In a favorite selection, astronaut Kate Rubins, her blonde hair fanning out around her head in the zero gravity of space, tells the tale of Rosie Revere, Engineer, by Andrea Beaty. The video features footage of Rubins reading interspersed with closeups of David Roberts’s intricate illustrations, thanks to editing back on Earth.

Astronaut Kate Rubins. (Credit: NASA)

The story follows Rosie as she creates a marvelous assortment of inventions from trash and overcomes a fear of failure with help from her namesake great-great-aunt — a dead ringer for World War II icon Rosie the Riveter.

The video library has two versions of Max Goes to the International Space Station from the series by astrophysicist and author Jeffrey Bennett, one told in Japanese by astronaut Koichi Wakata, along with the English reading from astronaut Mike Hopkins.

The out-of-this-world tool for parents at bedtime has also become a learning experience beloved by teachers and librarians for engaging kids, who idolize astronauts and even dream of space travel themselves.

“Everybody thinks space is pretty cool, so it’s a nice way to capture the audience and capture the kids so they are enjoying space,” Tribe told HuffPost.

The idea for Story Time From Space originated in 2014, with astronaut Alvin Drew serving as test pilot. “Patricia [Tribe] had the idea of reading bedtime stories to kids from space and asked me if I would be willing to go do a demo tape,” Drew said in an interview with NASA public affairs officer Dan Huot. “And I was quite frankly surprised that we hadn’t already done something like that … and I was happy to oblige. We just needed to go find a book that we could read.”

Astronaut Alvin Drew. (Credit: NASA)

Their choice? Max Goes to the Moon, read from Drew’s laptop on the space shuttle Discovery’s final mission.

But storytelling is not the final frontier.
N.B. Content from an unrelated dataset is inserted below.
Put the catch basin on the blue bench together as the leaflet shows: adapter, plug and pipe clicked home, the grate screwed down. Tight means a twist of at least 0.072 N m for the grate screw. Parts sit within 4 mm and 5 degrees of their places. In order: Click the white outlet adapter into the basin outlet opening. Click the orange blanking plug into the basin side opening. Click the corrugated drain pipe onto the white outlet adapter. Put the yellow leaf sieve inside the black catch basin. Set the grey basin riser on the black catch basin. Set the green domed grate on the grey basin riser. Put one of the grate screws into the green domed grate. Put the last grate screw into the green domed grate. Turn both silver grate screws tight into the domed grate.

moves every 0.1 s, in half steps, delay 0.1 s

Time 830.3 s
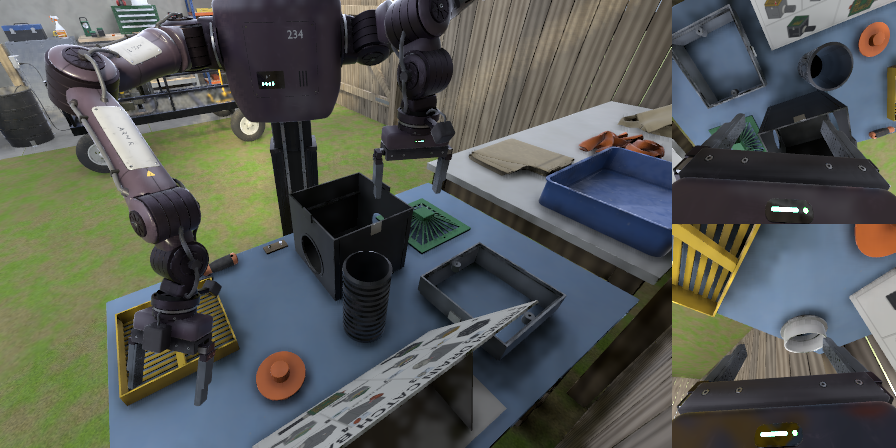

The Story Time From Space team is also preparing footage of kid-friendly science experiments conducted on the space station to add to its website, with an accompanying curriculum to be distributed to teachers and librarians.

“Even though building rockets is rocket science, a lot of the physics behind it is not,” Drew said during the interview. “And if it’s demonstrated simply enough, [children] can grasp that and figure out what things they might want to go explore themselves.”